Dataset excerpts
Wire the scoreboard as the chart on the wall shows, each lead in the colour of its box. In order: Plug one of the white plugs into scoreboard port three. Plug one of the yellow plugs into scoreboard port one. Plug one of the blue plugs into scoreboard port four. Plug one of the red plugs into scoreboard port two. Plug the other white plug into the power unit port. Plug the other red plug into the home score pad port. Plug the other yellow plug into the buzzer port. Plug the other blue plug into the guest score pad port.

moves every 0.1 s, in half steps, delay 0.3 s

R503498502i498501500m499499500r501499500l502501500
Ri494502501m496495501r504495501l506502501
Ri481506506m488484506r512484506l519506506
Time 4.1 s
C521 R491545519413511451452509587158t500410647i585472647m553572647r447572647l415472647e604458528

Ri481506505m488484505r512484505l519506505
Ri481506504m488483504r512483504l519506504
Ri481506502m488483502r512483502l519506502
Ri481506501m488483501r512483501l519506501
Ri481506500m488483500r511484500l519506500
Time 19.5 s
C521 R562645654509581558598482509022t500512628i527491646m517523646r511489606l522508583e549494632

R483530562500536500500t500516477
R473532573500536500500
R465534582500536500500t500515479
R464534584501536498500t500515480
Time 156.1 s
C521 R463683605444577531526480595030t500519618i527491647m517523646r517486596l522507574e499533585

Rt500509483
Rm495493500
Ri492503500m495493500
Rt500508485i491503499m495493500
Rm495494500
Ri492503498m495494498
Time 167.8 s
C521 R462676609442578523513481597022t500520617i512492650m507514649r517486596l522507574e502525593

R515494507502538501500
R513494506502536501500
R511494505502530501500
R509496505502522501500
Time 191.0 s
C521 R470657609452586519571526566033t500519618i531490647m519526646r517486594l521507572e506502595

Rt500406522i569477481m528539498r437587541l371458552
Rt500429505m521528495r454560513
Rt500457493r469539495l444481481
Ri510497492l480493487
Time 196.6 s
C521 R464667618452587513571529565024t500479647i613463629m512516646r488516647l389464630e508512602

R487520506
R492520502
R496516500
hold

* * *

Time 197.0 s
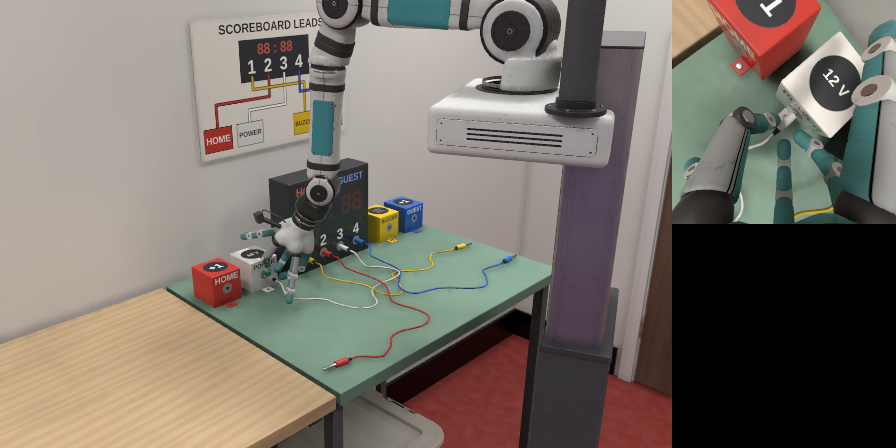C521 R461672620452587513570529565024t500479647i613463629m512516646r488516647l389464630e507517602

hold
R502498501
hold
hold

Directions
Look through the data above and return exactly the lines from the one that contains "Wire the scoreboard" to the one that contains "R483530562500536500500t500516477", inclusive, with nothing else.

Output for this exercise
Wire the scoreboard as the chart on the wall shows, each lead in the colour of its box. In order: Plug one of the white plugs into scoreboard port three. Plug one of the yellow plugs into scoreboard port one. Plug one of the blue plugs into scoreboard port four. Plug one of the red plugs into scoreboard port two. Plug the other white plug into the power unit port. Plug the other red plug into the home score pad port. Plug the other yellow plug into the buzzer port. Plug the other blue plug into the guest score pad port.

moves every 0.1 s, in half steps, delay 0.3 s

R503498502i498501500m499499500r501499500l502501500
Ri494502501m496495501r504495501l506502501
Ri481506506m488484506r512484506l519506506
Time 4.1 s
C521 R491545519413511451452509587158t500410647i585472647m553572647r447572647l415472647e604458528

Ri481506505m488484505r512484505l519506505
Ri481506504m488483504r512483504l519506504
Ri481506502m488483502r512483502l519506502
Ri481506501m488483501r512483501l519506501
Ri481506500m488483500r511484500l519506500
Time 19.5 s
C521 R562645654509581558598482509022t500512628i527491646m517523646r511489606l522508583e549494632

R483530562500536500500t500516477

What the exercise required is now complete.